Sort by *
Publications

Publications

Gestion de fait des deniers de la commune de Saint-Ouen-sur-Seine (Seine-Saint-Denis)

COUR DES COMPTES

Par réquisitoire du 20 juin 2016, le procureur financier près la chambre régionale des comptes Île-de-France, avait saisi celle-ci d’une présomption de gestion de fait de deniers publics de la commune de Saint-Ouen-sur-Seine (immixtion dans les fonctions réservées au comptable public). L’ordonnance du 23 mars 2022 portant réforme du régime de responsabilité financière des gestionnaires publics, entrée en vigueur au 1er janvier 2023, a transféré l’instruction et le jugement de cette affaire à la Cour des comptes (chambre du contentieux).

Les faits

La commune de Saint-Ouen-sur-Seine afin d'engager une politique d'implantation d'œuvres d'art dans l'espace public, sous le nom d’« Arts dans la ville a souhaité se faire accompagner par un professionnel. La maire alors en fonctions a signé, en mai 2011, un marché public à bons de commande avec un prestataire de services pour la sélection, le financement et la réception des œuvres destinées à être implantées au sein de projets immobiliers portés par les promoteurs ayant conclu à cet effet une charte avec la collectivité. La commune, maître d'ouvrage, devait assumer l'intégralité des dépenses et mettre à la disposition du titulaire les fonds nécessaires au paiement des tiers dans les limites de l'enveloppe financière allouée au projet.

Toutefois, contrairement aux stipulations du marché, la collectivité n’a émis aucun bon de commande et le titulaire du marché a encaissé directement les fonds collectés auprès des promoteurs puis a payé directement les dépenses relatives à la réalisation des œuvres d’art. En dépit de son implication importante, dont témoignent les jurys de sélection des artistes qu’elle a présidés entre mars 2013 et février 2014, la maire a toléré et laissé faire ces pratiques.

En 2015, le nouveau maire de Saint-Ouen, élu en 2014, a dénoncé ces faits, mis en demeure la société de justifier des opérations et de reverser les sommes en sa possession. Il a en outre refusé la réception par la commune de trois œuvres que la société avait commandées dans le cadre du marché.

L’arrêt de la Cour

La Cour a considéré que le marché signé en 2011 pour la mise en œuvre de la politique publique « Arts dans la ville » décidée par la collectivité conférait aux recettes et dépenses associées la nature de deniers publics, conformément à l’arrêt de la cour administrative d’appel de Versailles du 13 juin 2019.

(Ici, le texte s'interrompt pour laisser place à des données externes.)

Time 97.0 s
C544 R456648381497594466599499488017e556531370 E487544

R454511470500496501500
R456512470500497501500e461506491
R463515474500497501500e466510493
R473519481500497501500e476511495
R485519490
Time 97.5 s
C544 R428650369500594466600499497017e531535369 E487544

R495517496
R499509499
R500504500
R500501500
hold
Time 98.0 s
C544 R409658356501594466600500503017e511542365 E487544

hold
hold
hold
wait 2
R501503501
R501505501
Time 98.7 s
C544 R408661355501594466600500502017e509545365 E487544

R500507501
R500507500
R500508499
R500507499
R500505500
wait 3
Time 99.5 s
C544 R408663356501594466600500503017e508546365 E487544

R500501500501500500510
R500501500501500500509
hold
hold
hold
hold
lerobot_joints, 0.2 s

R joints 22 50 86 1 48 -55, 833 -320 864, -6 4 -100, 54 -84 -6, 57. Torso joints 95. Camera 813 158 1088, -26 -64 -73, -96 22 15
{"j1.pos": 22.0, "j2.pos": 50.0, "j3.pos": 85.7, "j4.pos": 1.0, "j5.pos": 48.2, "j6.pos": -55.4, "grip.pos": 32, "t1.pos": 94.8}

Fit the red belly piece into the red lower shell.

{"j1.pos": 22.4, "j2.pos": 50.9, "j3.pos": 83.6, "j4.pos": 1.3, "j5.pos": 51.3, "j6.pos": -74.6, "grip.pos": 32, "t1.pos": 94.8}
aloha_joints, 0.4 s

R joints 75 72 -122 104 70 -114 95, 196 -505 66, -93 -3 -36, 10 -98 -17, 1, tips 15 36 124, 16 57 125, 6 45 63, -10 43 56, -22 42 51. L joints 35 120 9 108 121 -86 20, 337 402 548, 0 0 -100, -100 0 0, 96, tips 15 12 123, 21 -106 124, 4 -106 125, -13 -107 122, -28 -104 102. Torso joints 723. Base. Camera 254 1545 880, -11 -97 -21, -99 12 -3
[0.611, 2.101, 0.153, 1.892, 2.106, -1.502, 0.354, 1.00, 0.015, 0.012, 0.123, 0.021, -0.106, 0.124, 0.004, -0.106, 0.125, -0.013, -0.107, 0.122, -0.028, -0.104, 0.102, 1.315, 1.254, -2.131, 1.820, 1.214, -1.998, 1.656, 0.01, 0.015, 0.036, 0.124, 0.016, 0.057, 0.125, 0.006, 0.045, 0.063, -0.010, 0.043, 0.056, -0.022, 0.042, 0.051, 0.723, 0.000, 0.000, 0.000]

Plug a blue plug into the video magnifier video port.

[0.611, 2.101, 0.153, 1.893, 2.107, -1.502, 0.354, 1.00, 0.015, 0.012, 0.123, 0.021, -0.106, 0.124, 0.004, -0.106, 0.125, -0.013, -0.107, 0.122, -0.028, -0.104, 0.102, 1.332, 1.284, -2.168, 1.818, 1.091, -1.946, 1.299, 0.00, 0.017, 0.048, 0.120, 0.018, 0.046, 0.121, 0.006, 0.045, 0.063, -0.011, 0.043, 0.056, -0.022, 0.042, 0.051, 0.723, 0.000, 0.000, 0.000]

Le maniement et la détention des deniers en recettes et en dépenses associées à la politique publique « Arts dans la ville » par la société prestataire sont contraires au monopole des fonctions de caissier et de payeur des deniers publics qui incombent au seul comptable public.

La Cour a ainsi considéré que l’immixtion dans les fonctions de comptable public était constituée. La société titulaire du marché, son dirigeant et l’ancienne maire de la commune ont été déclarés conjointement et solidairement comptables de fait des deniers de la commune de Saint-Ouen-sur-Seine à compter du 11 mai 2011, pour les opérations de recettes et de dépenses réalisées dans le cadre de ce marché ainsi que pour la poursuite des encaissements et décaissements qui en ont découlé au-delà du 11 mai 2015.

La Cour a invité les personnes déclarées comptables de fait à produire, dans le délai de trois mois à compter de la notification de l’arrêt, le compte de leur gestion en dépenses et en recettes des deniers publics de la commune de Saint-Ouen-sur-Seine, incluant la valorisation des œuvres d’art détenues.

À ce stade, la Cour n’a pas infligé de sanction aux personnes déclarées comptables de fait, conformément à la procédure en vigueur jusqu’au 31 décembre 2022, encore applicable dans cette affaire dont le premier acte de poursuite est antérieur à la réforme issue de l’ordonnance du 23 mars 2022 et entrée en vigueur au 1er janvier 2023.

Dans une seconde phase, la Cour se prononcera sur le compte produit par les gestionnaires de fait, les éventuels manquants en caisse et, le cas échéant, la sanction des responsables.